Tools
Getting Started with Goose: The Open-Source Extensible AI Agent
Goose is an open-source extensible AI agent that goes beyond code suggestions — install, execute, edit, and test with any LLM provider on your own infrastructure.

Getting Started with Goose: The Open-Source Extensible AI Agent
The AI coding agent space is expanding fast, and **Goose** has emerged as one of the most interesting open-source entries. With over 46,000 GitHub stars, it is an extensible AI agent that goes beyond code suggestions — it can install dependencies, execute commands, edit files, and run tests, all while giving you control over which LLM provider powers it.
What makes Goose different
Goose is designed to be an agent that actually does things, not just a code completion tool. It can:
- **Install and configure software** — run package managers, set up environments
- **Execute code and commands** — test changes, run builds, capture output
- **Edit files across projects** — with awareness of the full project structure
- **Run tests and validate results** — creating a tight feedback loop
- **Work with any LLM provider** — bring your own model, API key, and provider
This provider-agnostic approach is what makes Goose stand out in the self-hosted AI space. You are not locked into a specific model or API. If you prefer running local models, you can point Goose at your Ollama endpoint. If you need frontier capabilities for complex reasoning, you can use a cloud provider.

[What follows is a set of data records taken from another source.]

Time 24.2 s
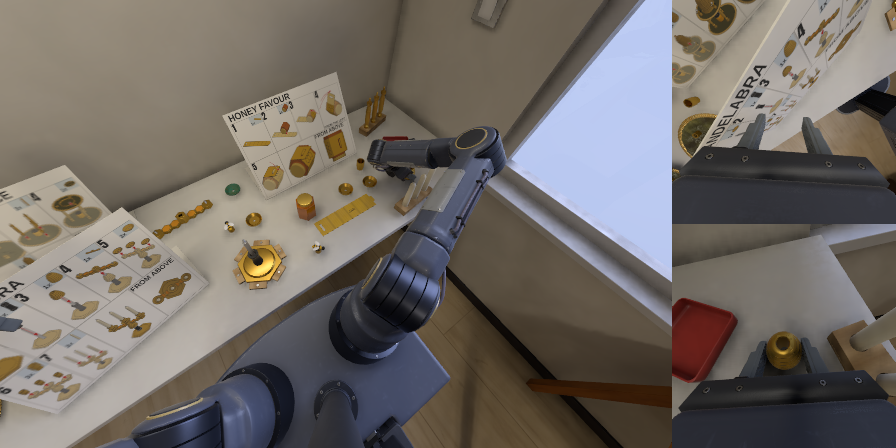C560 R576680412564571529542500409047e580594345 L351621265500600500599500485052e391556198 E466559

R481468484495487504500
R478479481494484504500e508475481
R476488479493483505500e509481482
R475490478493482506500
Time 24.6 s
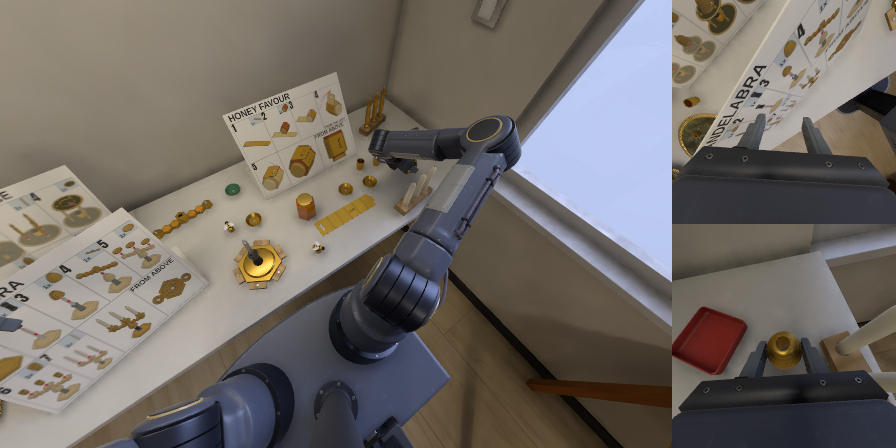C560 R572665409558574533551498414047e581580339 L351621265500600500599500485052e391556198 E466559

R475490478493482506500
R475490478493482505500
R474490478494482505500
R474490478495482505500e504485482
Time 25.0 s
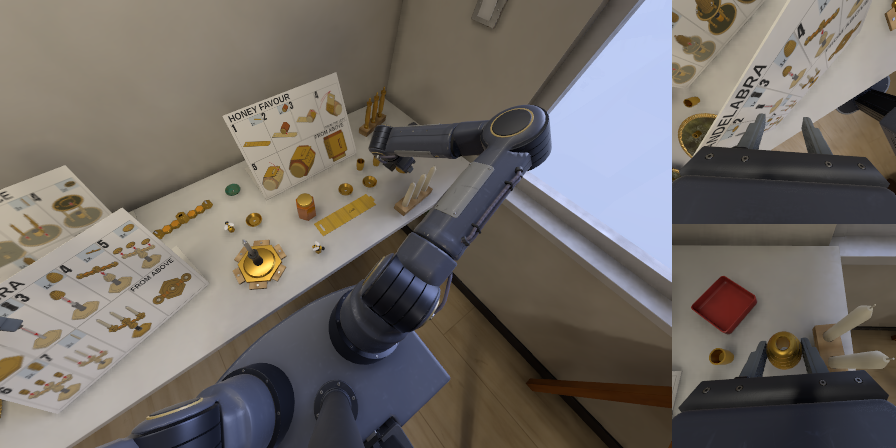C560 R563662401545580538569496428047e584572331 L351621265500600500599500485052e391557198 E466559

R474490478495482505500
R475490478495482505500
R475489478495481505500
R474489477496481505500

For context on how this fits into the broader AI coding ecosystem, see Open WebUI vs AnythingLLM for the difference between chat interfaces and agentic tools.
How Goose works
Goose operates as a terminal-based agent with a session model similar to Claude Code or Gemini CLI. You start a session, give it a goal, and it works through the task autonomously, using a toolkit that includes file operations, shell commands, code execution, and test runners.
The project is written in TypeScript and available at github.com/aaif-goose/goose under a permissive open-source licence. Its architecture is designed for extensibility — you can add custom tools, connect additional backends, and configure which capabilities the agent has access to.
Provider flexibility
This is Goose's killer feature for the self-hosted community. You can configure it to use:
- **Local models** via Ollama, LM Studio, or any OpenAI-compatible endpoint
- **Cloud providers** such as OpenAI, Anthropic, Google, or OpenRouter
- **Custom endpoints** with any model you have running
This means you can use a fast small model for routine tasks and switch to a larger model for complex reasoning — all within the same tool.
Installation and setup
Install Goose via npm:
```bash
npm install -g @aaif/goose
```
Configure your provider. For local models via Ollama:
```bash
goose config set provider ollama
goose config set model llama3.1:8b
```
For cloud providers:
```bash
goose config set provider openai
goose config set api_key your-key-here
```
Start a session:
```bash
goose "Set up a FastAPI project with SQLite, add user authentication, and write tests"
```
Practical workflows
Local development assistant
Give Goose a task like "install the project dependencies, fix the failing test in tests/api.test.ts, and create a PR summary". It will read the codebase, run the test to see what fails, make the fix, rerun the test, and report back — all using local models if you prefer.
Multi-step automation
For build and deploy workflows, Goose can chain together dependency installation, configuration file editing, build execution, and smoke testing. This reduces the manual steps in your development pipeline.
Learning and exploration
Use Goose as a learning assistant that can install and run unfamiliar tools, explain their output, and show you how they work — without sending your commands or data to a third party when running locally.
Security considerations
Because Goose executes shell commands and modifies files, the same security practices apply as with any AI coding agent. Review what it proposes to run, use isolated environments for risky tasks, and keep API keys secure. For broader guidance, read How to Secure a Self-Hosted AI Server.
How Goose compares to alternatives
| Feature | Goose | Claude Code | Gemini CLI |
|---------|-------|-------------|------------|
| Provider-agnostic | Yes | No (Anthropic only) | No (Google only) |
| Local model support | Yes (via Ollama) | No | No |
| Open source | Yes | No | Yes (Apache 2.0) |
| File editing | Yes | Yes | Yes |
| Test execution | Yes | Yes | Via shell |
| Stars on GitHub | 46K+ | N/A | 105K+ |
For a detailed comparison of coding agents, read Claude Code vs Codex vs Kimi Code.
FAQ
Is Goose free?
Yes, it is open-source and free to use. You only pay for model API usage if using cloud providers.
Can Goose run entirely locally?
Yes. Point it at an Ollama endpoint with a local model, and no data leaves your machine.
What languages does Goose support?
It works with any programming language, since it operates at the shell and file level rather than parsing language-specific syntax models.
How does Goose compare to Cursor?
Cursor is an IDE-integrated code assistant. Goose is a terminal-based agent that can take multi-step actions. They solve different problems and can be complementary.